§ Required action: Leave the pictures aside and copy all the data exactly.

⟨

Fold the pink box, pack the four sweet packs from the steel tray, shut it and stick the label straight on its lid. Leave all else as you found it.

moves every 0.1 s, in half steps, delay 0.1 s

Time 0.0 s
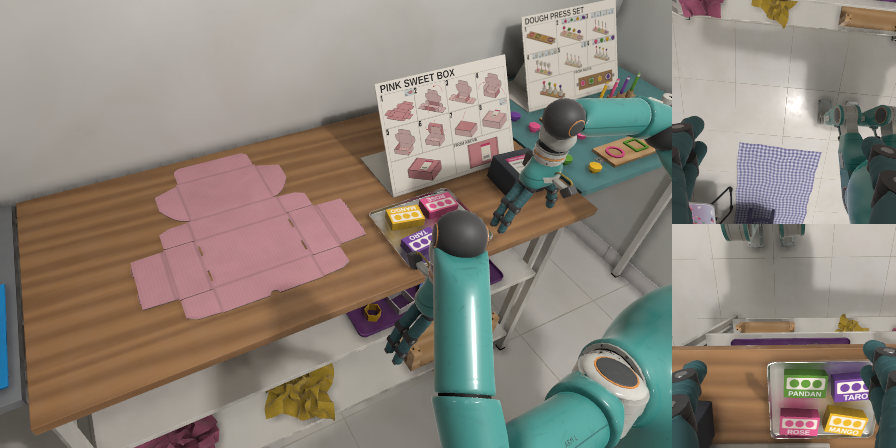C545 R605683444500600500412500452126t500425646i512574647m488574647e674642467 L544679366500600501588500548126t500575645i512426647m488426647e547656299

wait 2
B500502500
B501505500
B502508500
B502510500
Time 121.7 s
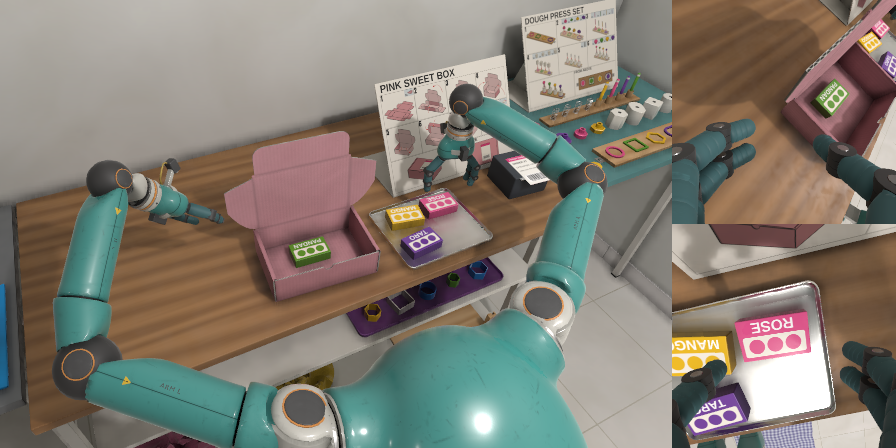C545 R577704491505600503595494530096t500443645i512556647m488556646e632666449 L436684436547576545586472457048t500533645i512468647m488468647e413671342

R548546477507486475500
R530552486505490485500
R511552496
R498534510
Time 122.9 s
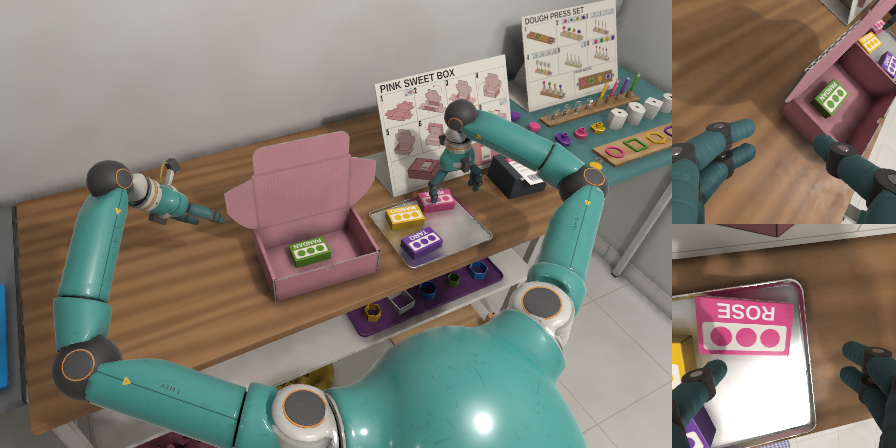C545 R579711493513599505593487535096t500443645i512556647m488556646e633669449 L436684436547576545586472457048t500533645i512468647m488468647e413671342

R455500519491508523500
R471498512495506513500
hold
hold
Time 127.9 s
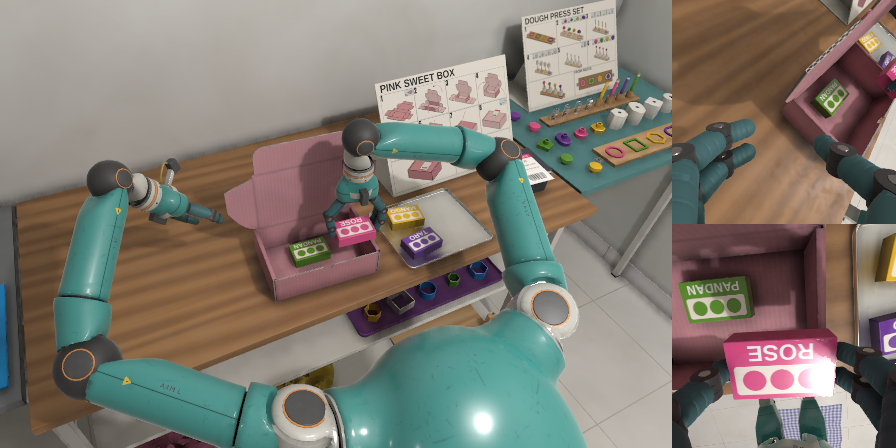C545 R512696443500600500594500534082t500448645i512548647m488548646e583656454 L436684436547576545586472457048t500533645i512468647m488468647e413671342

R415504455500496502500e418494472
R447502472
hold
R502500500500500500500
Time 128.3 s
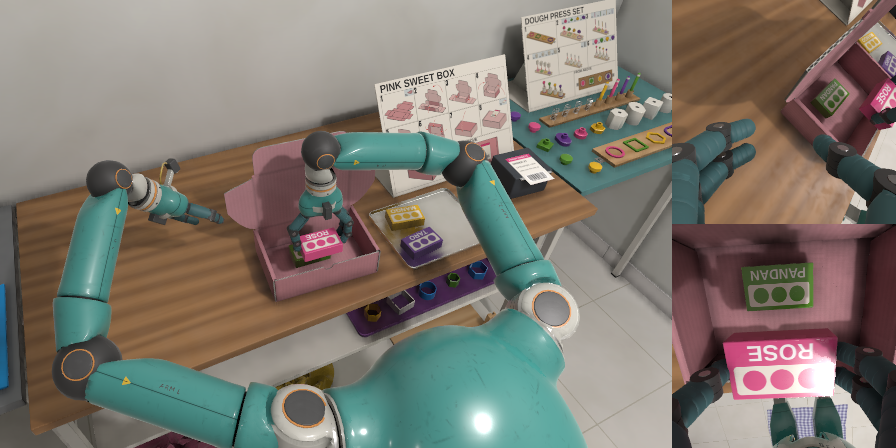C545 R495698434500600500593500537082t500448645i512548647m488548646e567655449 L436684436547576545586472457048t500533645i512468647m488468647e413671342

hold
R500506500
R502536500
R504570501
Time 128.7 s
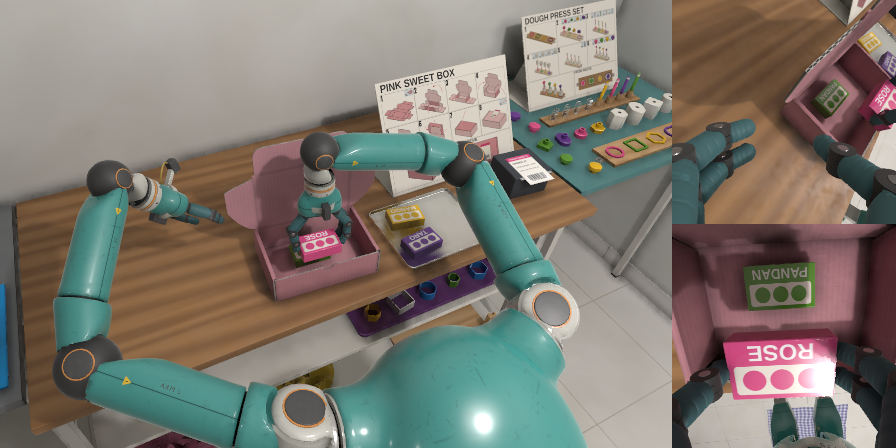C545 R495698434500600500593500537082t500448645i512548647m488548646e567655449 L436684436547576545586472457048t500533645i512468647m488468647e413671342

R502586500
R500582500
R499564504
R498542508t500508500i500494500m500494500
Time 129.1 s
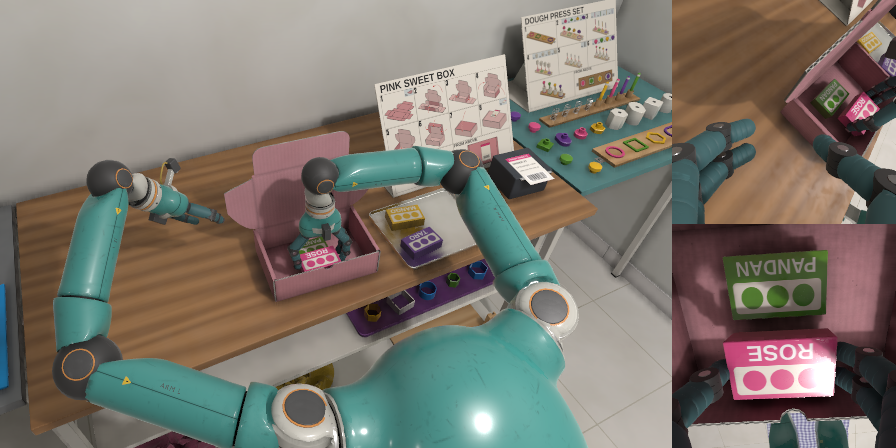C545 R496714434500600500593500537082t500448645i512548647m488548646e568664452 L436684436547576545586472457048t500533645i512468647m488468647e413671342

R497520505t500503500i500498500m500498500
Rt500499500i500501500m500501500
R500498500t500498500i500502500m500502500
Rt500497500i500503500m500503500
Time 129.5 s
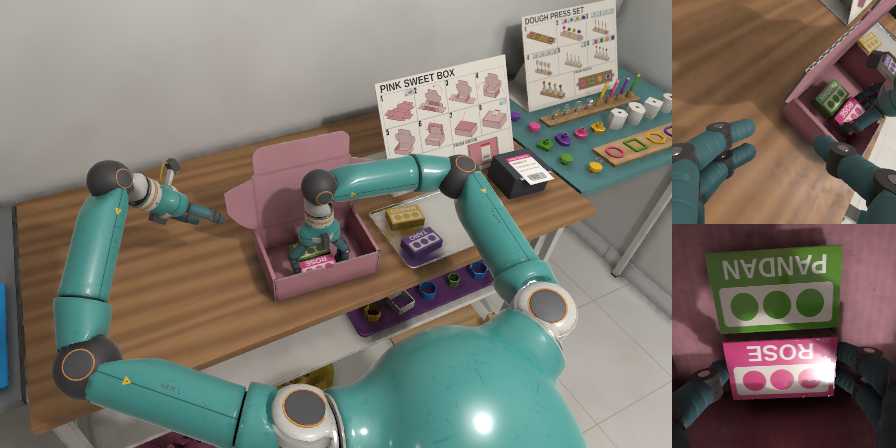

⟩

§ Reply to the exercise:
Fold the pink box, pack the four sweet packs from the steel tray, shut it and stick the label straight on its lid. Leave all else as you found it.

moves every 0.1 s, in half steps, delay 0.1 s

Time 0.0 s
C545 R605683444500600500412500452126t500425646i512574647m488574647e674642467 L544679366500600501588500548126t500575645i512426647m488426647e547656299

wait 2
B500502500
B501505500
B502508500
B502510500
Time 121.7 s
C545 R577704491505600503595494530096t500443645i512556647m488556646e632666449 L436684436547576545586472457048t500533645i512468647m488468647e413671342

R548546477507486475500
R530552486505490485500
R511552496
R498534510
Time 122.9 s
C545 R579711493513599505593487535096t500443645i512556647m488556646e633669449 L436684436547576545586472457048t500533645i512468647m488468647e413671342

R455500519491508523500
R471498512495506513500
hold
hold
Time 127.9 s
C545 R512696443500600500594500534082t500448645i512548647m488548646e583656454 L436684436547576545586472457048t500533645i512468647m488468647e413671342

R415504455500496502500e418494472
R447502472
hold
R502500500500500500500
Time 128.3 s
C545 R495698434500600500593500537082t500448645i512548647m488548646e567655449 L436684436547576545586472457048t500533645i512468647m488468647e413671342

hold
R500506500
R502536500
R504570501
Time 128.7 s
C545 R495698434500600500593500537082t500448645i512548647m488548646e567655449 L436684436547576545586472457048t500533645i512468647m488468647e413671342

R502586500
R500582500
R499564504
R498542508t500508500i500494500m500494500
Time 129.1 s
C545 R496714434500600500593500537082t500448645i512548647m488548646e568664452 L436684436547576545586472457048t500533645i512468647m488468647e413671342

R497520505t500503500i500498500m500498500
Rt500499500i500501500m500501500
R500498500t500498500i500502500m500502500
Rt500497500i500503500m500503500
Time 129.5 s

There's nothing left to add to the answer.